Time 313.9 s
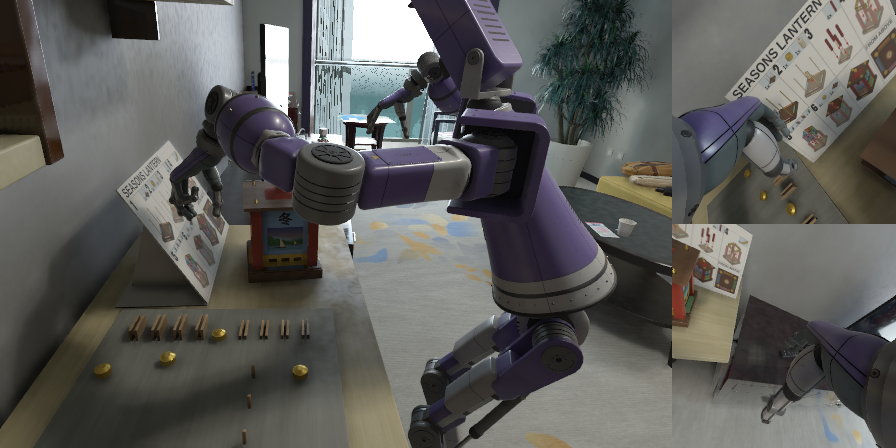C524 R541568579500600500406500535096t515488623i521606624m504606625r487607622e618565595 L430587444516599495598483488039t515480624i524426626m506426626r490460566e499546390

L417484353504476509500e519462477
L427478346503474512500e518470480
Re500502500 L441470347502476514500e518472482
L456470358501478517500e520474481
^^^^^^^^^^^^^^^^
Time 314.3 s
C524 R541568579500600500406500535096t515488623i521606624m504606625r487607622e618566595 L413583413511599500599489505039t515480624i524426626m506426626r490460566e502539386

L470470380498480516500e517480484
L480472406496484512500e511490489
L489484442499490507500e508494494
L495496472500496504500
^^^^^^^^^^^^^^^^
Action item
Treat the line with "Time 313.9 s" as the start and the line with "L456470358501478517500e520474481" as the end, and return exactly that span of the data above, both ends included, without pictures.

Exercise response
Time 313.9 s
C524 R541568579500600500406500535096t515488623i521606624m504606625r487607622e618565595 L430587444516599495598483488039t515480624i524426626m506426626r490460566e499546390

L417484353504476509500e519462477
L427478346503474512500e518470480
Re500502500 L441470347502476514500e518472482
L456470358501478517500e520474481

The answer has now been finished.